Here is an alternate proof of the identity given by metamorphy:
\begin{equation}
\sum_{k=0}^{n-1}\csc\left(x+\frac{k\pi}n\right)\csc\left(y+\frac{k\pi}n\right)=\frac{n\sin [n(x-y)]}{\sin(x-y)\sin nx\sin ny}
\end{equation}
Let $S(x,y)$ be the above sum.

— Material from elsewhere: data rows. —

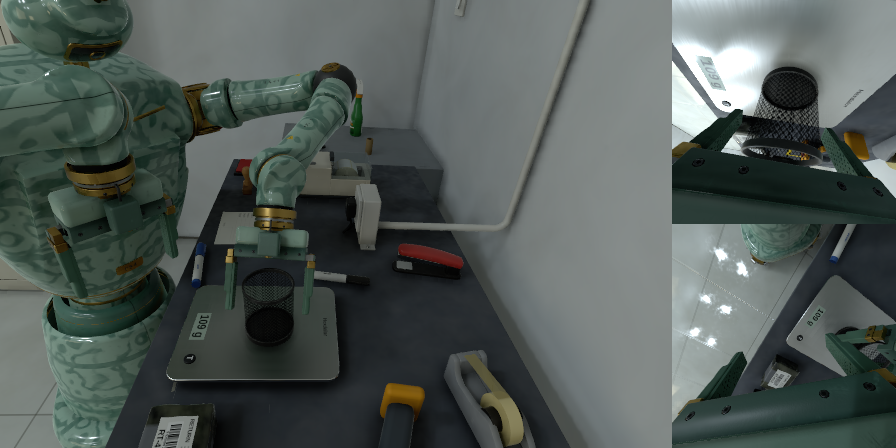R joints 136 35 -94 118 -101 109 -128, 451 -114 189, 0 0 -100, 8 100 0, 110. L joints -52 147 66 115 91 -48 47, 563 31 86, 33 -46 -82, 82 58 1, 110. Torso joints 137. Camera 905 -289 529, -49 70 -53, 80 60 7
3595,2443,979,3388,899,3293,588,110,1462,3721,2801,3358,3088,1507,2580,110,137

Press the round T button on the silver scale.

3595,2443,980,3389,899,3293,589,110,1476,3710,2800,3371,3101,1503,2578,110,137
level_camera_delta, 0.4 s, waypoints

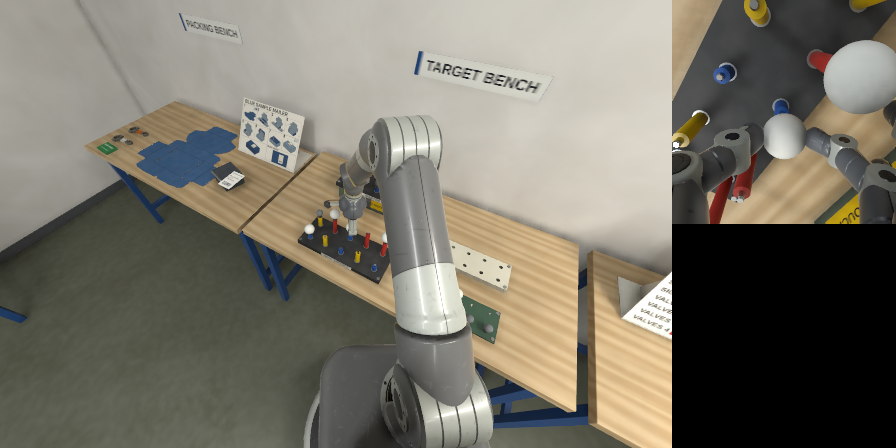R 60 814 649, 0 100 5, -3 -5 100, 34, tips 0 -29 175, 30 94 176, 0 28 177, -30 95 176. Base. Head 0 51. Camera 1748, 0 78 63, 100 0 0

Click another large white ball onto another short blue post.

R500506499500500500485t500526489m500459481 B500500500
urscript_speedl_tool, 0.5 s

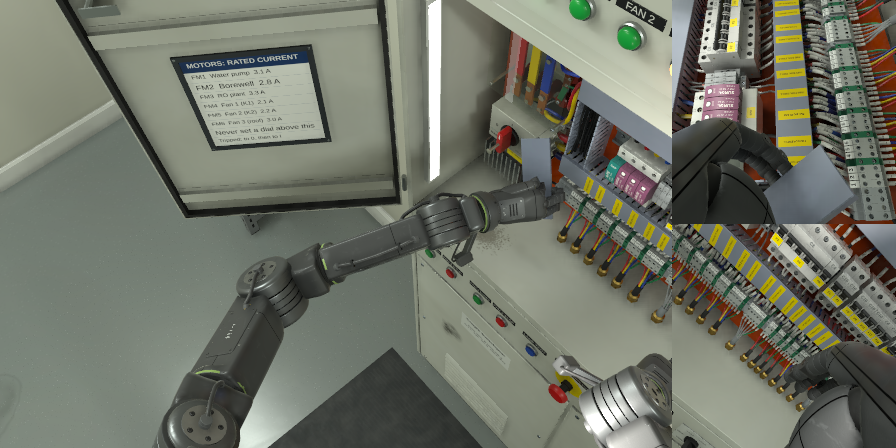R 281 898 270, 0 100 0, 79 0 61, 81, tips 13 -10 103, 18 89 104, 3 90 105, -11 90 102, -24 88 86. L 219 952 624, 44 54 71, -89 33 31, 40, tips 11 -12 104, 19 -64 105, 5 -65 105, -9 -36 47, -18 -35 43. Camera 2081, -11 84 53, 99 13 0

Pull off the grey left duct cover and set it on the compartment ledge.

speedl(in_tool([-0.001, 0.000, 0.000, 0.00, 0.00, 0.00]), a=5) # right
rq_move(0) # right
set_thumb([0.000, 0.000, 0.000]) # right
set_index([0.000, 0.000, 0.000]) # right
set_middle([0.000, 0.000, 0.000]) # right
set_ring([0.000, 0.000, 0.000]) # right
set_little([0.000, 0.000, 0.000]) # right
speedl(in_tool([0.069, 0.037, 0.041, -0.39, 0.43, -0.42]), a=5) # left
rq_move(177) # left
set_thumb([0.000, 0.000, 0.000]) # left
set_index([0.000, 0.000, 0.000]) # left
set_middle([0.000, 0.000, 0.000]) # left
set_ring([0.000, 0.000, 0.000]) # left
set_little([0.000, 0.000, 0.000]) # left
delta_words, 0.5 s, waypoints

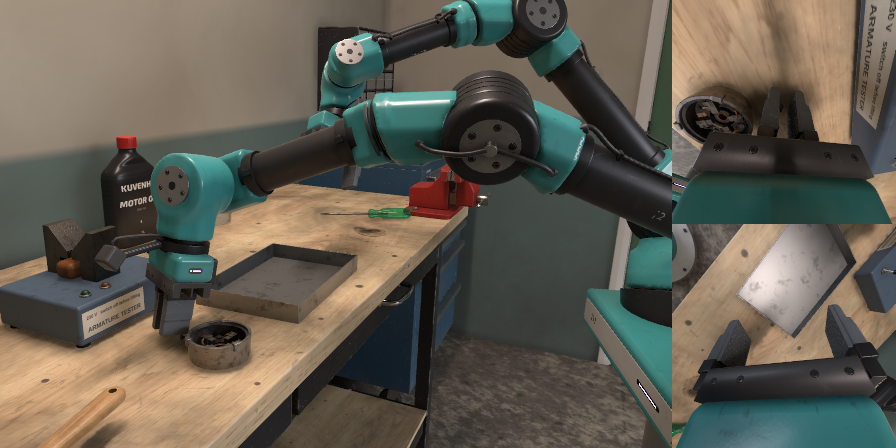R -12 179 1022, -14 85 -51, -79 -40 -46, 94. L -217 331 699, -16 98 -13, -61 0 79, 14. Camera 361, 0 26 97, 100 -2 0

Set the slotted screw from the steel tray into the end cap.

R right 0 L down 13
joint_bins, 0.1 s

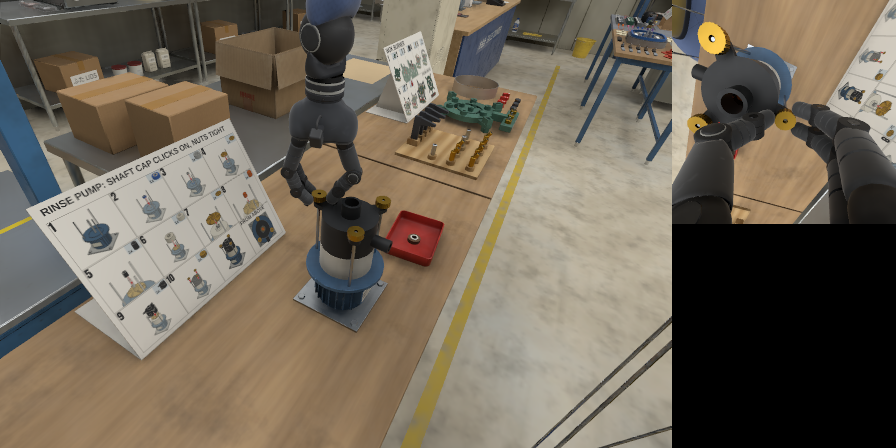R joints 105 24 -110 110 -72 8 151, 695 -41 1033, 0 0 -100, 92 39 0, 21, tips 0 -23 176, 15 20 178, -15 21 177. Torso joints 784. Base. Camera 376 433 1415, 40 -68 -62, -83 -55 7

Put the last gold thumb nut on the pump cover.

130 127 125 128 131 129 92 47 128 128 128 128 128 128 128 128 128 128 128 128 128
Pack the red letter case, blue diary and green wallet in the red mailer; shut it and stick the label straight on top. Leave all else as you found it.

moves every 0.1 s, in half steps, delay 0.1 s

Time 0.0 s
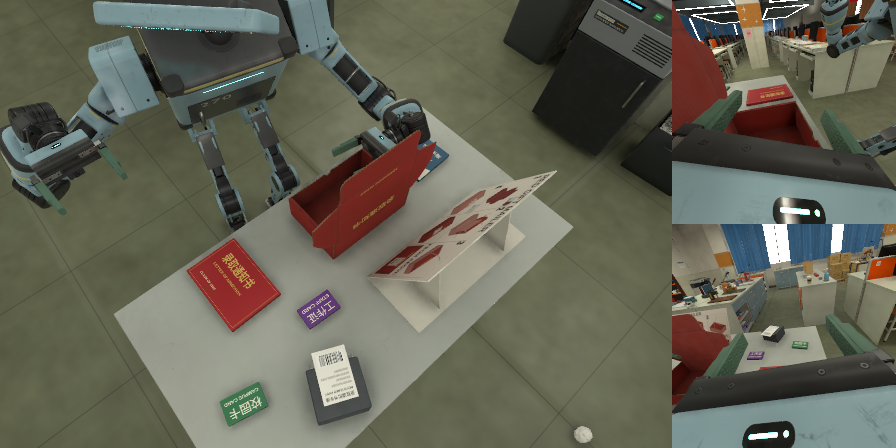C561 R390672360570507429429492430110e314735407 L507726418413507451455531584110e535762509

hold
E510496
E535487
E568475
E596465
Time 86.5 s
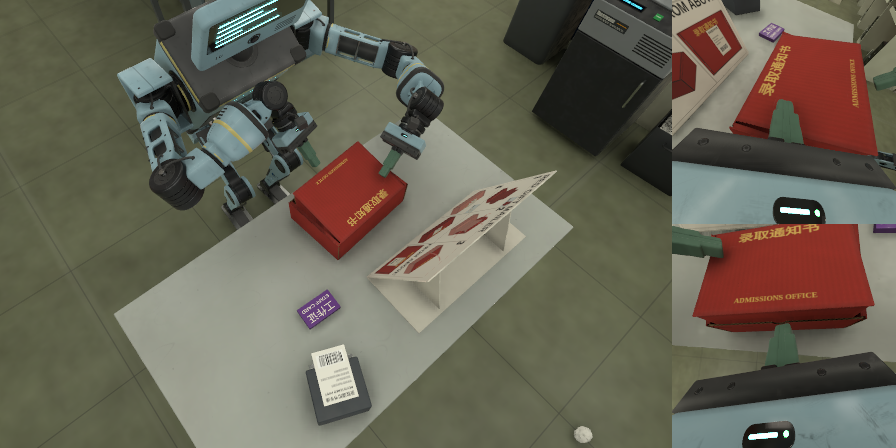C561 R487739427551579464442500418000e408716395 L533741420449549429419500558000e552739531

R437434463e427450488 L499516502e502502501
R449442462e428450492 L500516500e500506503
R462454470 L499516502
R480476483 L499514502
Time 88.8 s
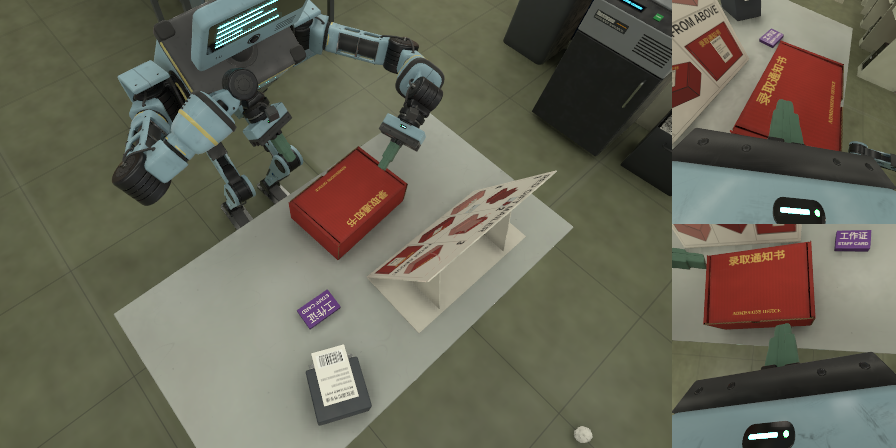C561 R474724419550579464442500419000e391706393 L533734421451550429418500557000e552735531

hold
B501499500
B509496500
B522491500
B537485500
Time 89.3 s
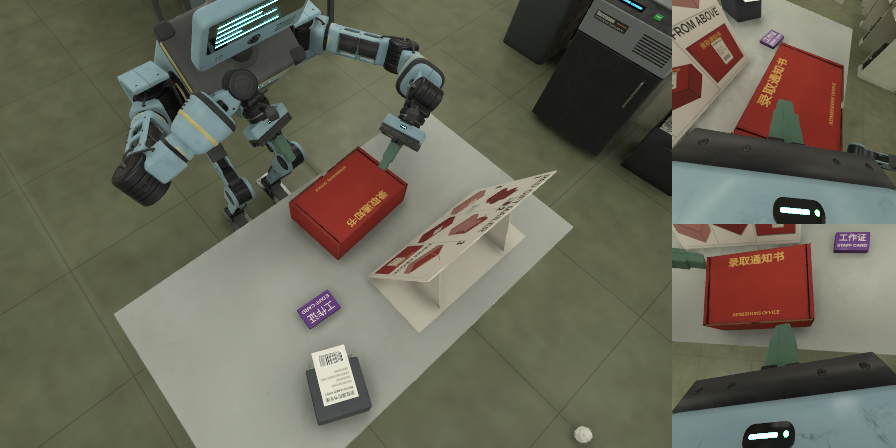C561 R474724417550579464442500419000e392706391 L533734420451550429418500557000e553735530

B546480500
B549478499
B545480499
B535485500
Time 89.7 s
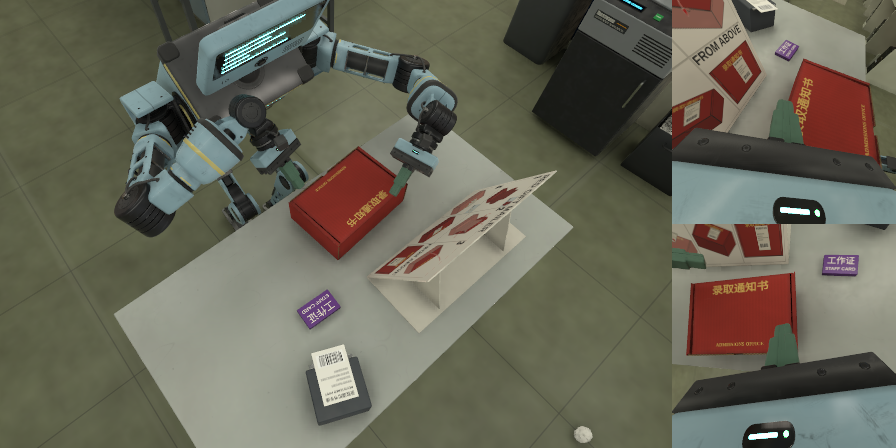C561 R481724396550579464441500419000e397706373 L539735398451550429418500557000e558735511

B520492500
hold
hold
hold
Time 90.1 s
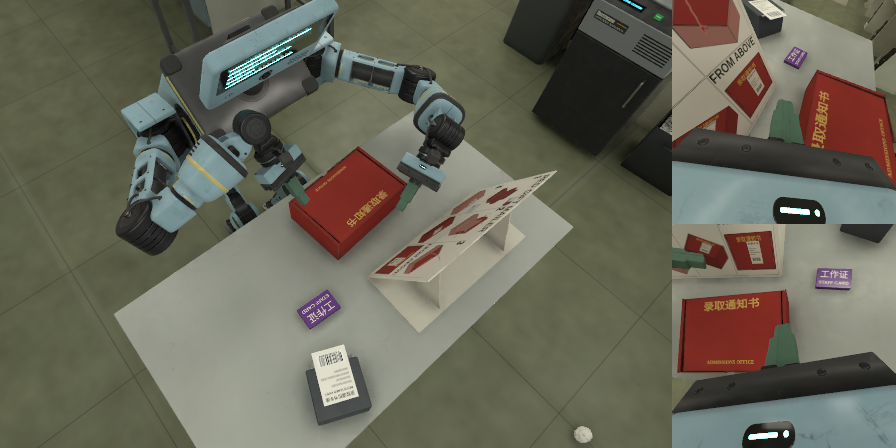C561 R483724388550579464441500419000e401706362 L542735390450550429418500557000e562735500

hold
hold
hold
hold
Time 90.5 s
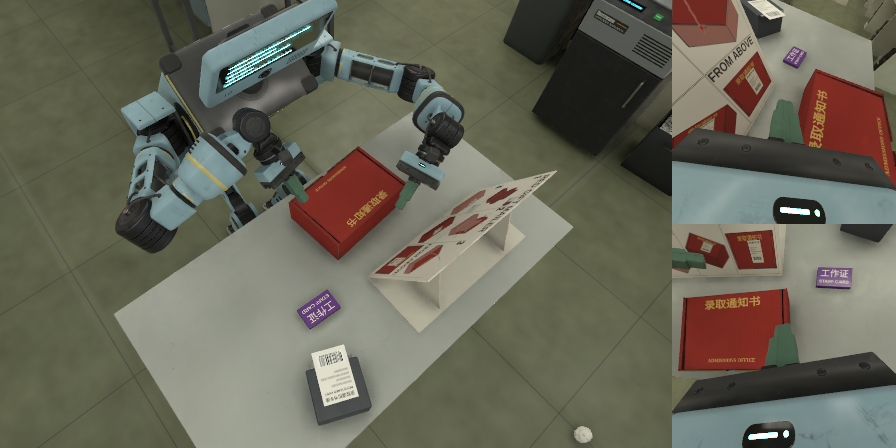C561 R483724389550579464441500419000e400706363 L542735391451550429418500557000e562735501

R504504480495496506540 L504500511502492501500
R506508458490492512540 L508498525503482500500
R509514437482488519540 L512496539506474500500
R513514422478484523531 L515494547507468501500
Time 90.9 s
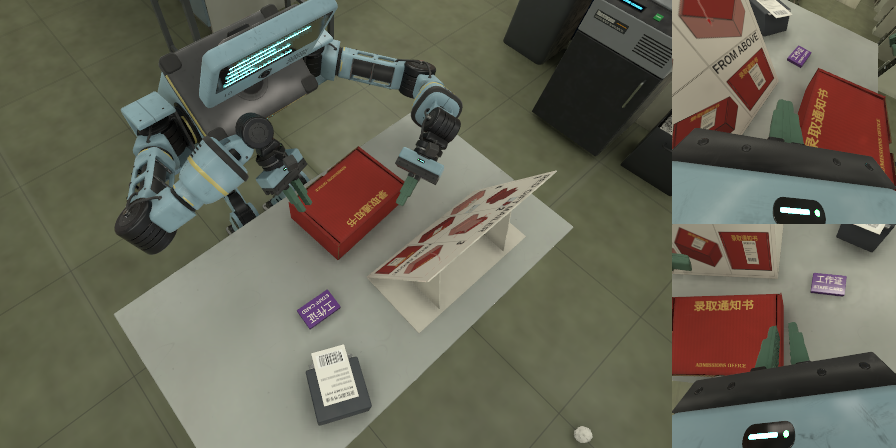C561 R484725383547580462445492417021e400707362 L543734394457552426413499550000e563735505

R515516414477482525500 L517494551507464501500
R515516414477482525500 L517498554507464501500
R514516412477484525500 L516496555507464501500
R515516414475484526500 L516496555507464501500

If $y$ is not of the form $y=\frac{k\pi}{n}$, note that $S$ is a $2\pi$-periodic meromorphic function of $x$ with simple poles at $x=\frac{k\pi}{n}$ for each integer $k$ with corresponding residues given by
\begin{equation}
\text{Res}\left(S,x=\frac{k}{n}\right)=
\csc\left(y-\frac{k\pi}{n}\right)
\end{equation}
Now, note that the function
\begin{equation}
f(x,y)=\frac{n\sin [n(x-y)]}{\sin(x-y)\sin nx\sin ny}
\end{equation}
is also a $2\pi$-periodic meromorphic function of $x$ with simple poles at $x=\frac{k\pi}{n}$ for each integer $k$ with corresponding residues given by
\begin{equation}
\text{Res}\left(f,x=\frac{k}{n}\right)=(-1)^k\frac{n\sin [n(\frac{k\pi}{n}-y)]}{\sin(\frac{k\pi}{n}-y)\sin ny}=
\csc\left(y-\frac{k\pi}{n}\right)
\end{equation}
This implies that $S-f$ is analytic and $2\pi$-periodic in $x$, and since $S-f$ vanishes as $\mathfrak{I}(x)\rightarrow\pm\infty$, then $S-f$ is bounded. Therefore by Louville's theorem, $S-f$ is constant with respect to $x$. By the same logic, $S-f$ is constant with respect to $y$, and thus, $S-f$ is constant. Finally, since $S-f$ vanishes as $\mathfrak{I}(x)\rightarrow\pm\infty$, then $S-f$ is precisely $0$, which completes the proof.